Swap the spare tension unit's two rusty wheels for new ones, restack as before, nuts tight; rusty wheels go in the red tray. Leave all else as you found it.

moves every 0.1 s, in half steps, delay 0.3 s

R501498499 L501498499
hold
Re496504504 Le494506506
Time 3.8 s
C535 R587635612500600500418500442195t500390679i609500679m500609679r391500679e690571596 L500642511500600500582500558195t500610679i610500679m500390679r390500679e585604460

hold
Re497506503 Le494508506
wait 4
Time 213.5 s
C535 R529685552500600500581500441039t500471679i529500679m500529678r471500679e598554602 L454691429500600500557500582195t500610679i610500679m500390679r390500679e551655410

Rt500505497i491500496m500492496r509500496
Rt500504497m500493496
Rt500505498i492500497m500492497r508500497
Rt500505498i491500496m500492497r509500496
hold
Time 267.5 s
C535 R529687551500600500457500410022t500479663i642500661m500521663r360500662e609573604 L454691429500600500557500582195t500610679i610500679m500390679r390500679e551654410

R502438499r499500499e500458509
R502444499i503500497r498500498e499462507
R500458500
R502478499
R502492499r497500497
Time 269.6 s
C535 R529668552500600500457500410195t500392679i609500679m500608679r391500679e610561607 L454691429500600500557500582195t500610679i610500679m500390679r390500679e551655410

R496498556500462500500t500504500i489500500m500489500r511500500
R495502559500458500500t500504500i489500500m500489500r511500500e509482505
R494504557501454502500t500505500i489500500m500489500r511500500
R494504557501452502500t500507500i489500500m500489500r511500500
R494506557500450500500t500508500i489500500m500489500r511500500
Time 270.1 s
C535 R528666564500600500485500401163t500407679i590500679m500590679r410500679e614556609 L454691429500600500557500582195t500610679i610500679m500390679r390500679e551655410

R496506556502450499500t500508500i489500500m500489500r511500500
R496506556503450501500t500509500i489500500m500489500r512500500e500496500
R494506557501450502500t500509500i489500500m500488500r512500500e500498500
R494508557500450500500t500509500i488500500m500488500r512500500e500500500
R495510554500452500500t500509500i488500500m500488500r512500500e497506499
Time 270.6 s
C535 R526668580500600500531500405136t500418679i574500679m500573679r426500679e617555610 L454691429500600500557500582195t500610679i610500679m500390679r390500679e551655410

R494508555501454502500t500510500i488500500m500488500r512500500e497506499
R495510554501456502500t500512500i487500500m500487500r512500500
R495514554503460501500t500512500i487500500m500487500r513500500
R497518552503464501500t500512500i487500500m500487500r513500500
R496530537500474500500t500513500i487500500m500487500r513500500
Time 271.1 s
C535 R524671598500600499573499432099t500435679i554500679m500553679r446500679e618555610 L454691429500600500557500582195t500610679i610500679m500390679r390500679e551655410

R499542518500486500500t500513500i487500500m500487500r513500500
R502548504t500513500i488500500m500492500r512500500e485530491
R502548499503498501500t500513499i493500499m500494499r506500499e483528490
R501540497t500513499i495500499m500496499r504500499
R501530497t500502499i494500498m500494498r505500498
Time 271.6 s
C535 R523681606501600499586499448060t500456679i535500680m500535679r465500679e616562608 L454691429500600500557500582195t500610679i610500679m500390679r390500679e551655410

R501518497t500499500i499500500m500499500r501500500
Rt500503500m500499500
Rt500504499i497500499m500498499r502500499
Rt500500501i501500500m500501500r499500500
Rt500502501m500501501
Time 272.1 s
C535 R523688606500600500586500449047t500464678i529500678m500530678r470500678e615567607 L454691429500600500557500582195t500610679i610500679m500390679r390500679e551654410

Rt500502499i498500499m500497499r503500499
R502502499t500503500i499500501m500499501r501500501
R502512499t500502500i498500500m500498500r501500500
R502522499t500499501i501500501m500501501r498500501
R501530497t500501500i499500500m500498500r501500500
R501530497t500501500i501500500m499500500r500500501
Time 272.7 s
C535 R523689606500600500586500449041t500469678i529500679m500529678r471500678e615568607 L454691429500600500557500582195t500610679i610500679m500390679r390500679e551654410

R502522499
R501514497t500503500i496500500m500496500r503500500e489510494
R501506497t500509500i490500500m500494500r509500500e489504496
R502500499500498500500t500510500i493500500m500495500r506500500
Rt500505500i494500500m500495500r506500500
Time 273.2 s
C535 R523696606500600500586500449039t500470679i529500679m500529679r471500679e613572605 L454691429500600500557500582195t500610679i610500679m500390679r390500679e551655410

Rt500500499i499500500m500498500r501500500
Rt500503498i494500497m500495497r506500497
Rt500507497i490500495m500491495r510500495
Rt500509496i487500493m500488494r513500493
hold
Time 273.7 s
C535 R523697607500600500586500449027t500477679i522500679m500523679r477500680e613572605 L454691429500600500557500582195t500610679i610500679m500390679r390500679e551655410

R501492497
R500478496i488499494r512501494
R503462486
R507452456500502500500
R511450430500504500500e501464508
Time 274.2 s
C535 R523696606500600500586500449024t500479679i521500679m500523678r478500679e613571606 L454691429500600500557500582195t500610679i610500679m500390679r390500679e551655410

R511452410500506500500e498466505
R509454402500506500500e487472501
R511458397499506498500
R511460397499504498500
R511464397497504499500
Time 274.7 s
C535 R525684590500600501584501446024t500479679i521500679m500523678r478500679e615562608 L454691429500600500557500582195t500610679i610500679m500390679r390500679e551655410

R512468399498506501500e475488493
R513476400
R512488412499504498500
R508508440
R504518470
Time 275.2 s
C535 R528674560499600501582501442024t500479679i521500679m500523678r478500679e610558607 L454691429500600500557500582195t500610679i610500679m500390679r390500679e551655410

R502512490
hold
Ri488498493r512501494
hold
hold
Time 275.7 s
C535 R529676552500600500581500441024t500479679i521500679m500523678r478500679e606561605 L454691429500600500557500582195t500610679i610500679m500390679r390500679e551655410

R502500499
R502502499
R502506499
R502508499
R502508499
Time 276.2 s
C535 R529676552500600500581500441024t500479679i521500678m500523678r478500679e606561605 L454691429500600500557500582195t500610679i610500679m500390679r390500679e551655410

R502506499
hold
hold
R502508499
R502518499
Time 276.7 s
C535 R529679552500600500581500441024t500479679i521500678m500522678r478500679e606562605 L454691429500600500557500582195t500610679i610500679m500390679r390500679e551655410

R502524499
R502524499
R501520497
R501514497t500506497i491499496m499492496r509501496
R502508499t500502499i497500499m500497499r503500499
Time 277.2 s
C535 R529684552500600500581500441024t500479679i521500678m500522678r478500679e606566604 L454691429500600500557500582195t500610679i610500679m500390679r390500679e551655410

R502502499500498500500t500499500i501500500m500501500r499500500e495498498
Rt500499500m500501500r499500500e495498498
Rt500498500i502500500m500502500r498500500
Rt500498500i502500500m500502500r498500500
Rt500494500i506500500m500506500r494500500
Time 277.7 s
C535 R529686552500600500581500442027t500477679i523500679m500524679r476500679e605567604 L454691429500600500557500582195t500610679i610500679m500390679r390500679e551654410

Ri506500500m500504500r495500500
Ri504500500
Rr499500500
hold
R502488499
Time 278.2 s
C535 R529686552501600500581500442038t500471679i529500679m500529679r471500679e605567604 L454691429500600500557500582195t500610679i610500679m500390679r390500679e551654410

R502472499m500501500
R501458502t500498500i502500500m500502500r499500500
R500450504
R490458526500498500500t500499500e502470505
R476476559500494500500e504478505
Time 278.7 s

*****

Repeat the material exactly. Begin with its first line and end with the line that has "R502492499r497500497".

Swap the spare tension unit's two rusty wheels for new ones, restack as before, nuts tight; rusty wheels go in the red tray. Leave all else as you found it.

moves every 0.1 s, in half steps, delay 0.3 s

R501498499 L501498499
hold
Re496504504 Le494506506
Time 3.8 s
C535 R587635612500600500418500442195t500390679i609500679m500609679r391500679e690571596 L500642511500600500582500558195t500610679i610500679m500390679r390500679e585604460

hold
Re497506503 Le494508506
wait 4
Time 213.5 s
C535 R529685552500600500581500441039t500471679i529500679m500529678r471500679e598554602 L454691429500600500557500582195t500610679i610500679m500390679r390500679e551655410

Rt500505497i491500496m500492496r509500496
Rt500504497m500493496
Rt500505498i492500497m500492497r508500497
Rt500505498i491500496m500492497r509500496
hold
Time 267.5 s
C535 R529687551500600500457500410022t500479663i642500661m500521663r360500662e609573604 L454691429500600500557500582195t500610679i610500679m500390679r390500679e551654410

R502438499r499500499e500458509
R502444499i503500497r498500498e499462507
R500458500
R502478499
R502492499r497500497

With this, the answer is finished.